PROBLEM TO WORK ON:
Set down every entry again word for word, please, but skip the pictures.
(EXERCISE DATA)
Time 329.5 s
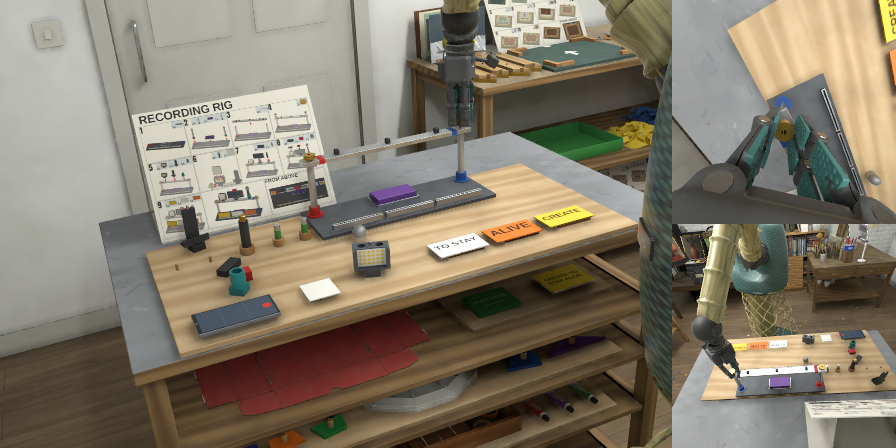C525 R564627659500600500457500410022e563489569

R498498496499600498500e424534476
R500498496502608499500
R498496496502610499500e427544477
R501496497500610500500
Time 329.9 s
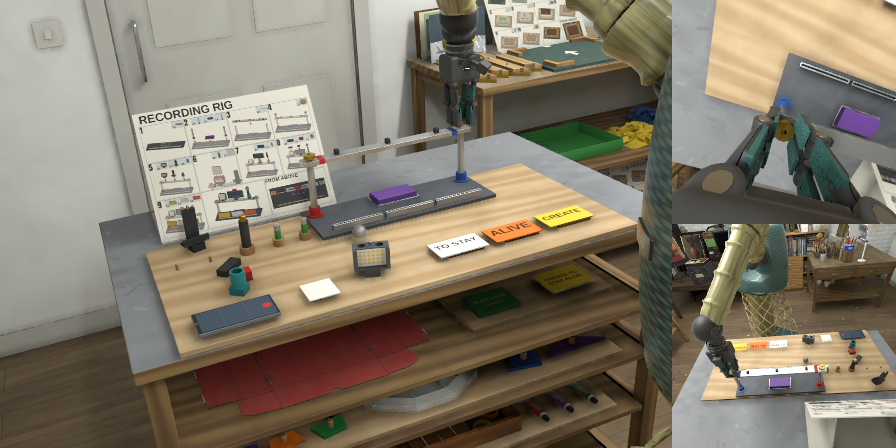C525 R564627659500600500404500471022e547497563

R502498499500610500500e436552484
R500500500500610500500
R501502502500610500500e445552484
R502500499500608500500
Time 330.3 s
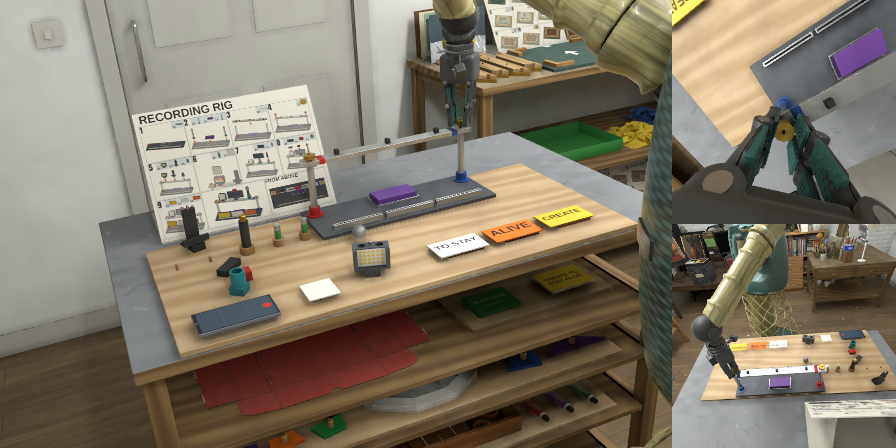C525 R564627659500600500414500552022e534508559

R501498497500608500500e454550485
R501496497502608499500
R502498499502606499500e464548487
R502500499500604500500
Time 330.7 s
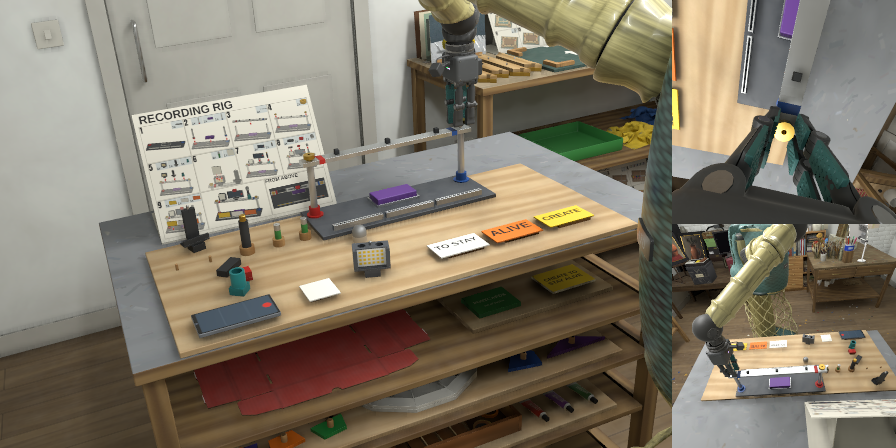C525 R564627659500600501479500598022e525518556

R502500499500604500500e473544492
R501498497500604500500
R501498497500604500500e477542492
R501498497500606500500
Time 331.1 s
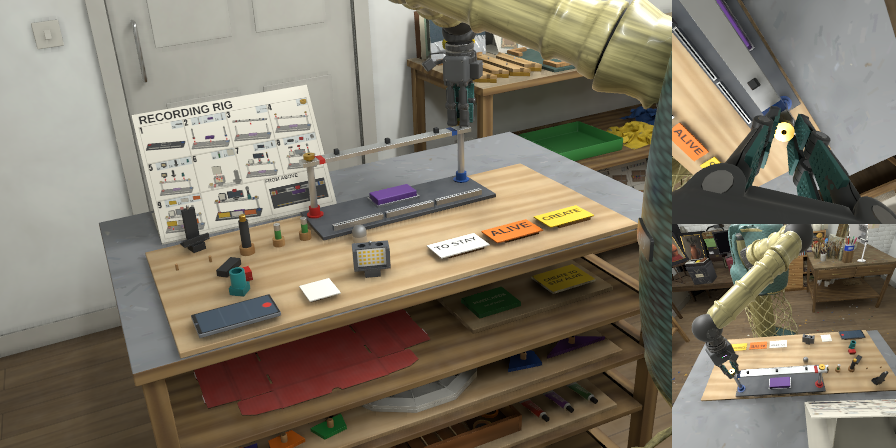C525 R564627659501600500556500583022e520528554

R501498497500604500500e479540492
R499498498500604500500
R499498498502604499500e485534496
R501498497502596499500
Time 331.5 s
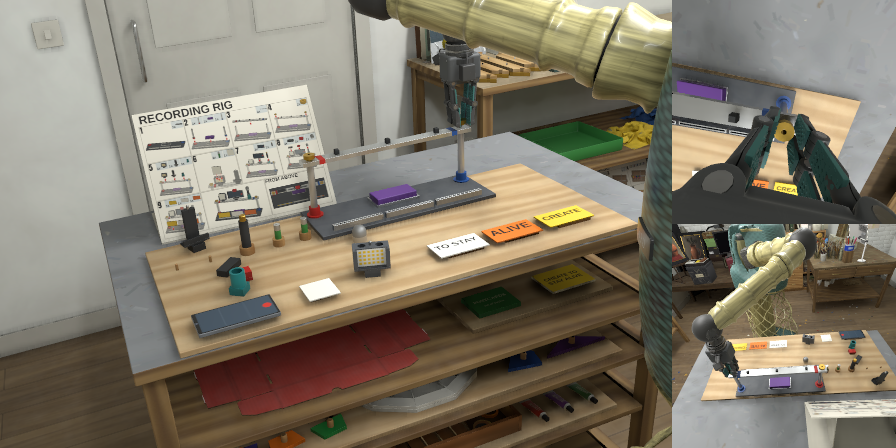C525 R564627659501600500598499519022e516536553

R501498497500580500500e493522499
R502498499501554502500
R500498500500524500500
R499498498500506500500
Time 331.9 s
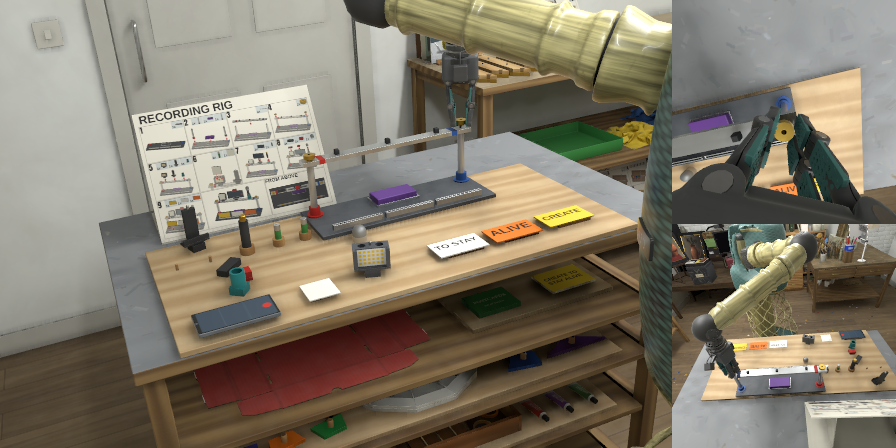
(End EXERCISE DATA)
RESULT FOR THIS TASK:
Time 329.5 s
C525 R564627659500600500457500410022e563489569

R498498496499600498500e424534476
R500498496502608499500
R498496496502610499500e427544477
R501496497500610500500
Time 329.9 s
C525 R564627659500600500404500471022e547497563

R502498499500610500500e436552484
R500500500500610500500
R501502502500610500500e445552484
R502500499500608500500
Time 330.3 s
C525 R564627659500600500414500552022e534508559

R501498497500608500500e454550485
R501496497502608499500
R502498499502606499500e464548487
R502500499500604500500
Time 330.7 s
C525 R564627659500600501479500598022e525518556

R502500499500604500500e473544492
R501498497500604500500
R501498497500604500500e477542492
R501498497500606500500
Time 331.1 s
C525 R564627659501600500556500583022e520528554

R501498497500604500500e479540492
R499498498500604500500
R499498498502604499500e485534496
R501498497502596499500
Time 331.5 s
C525 R564627659501600500598499519022e516536553

R501498497500580500500e493522499
R502498499501554502500
R500498500500524500500
R499498498500506500500
Time 331.9 s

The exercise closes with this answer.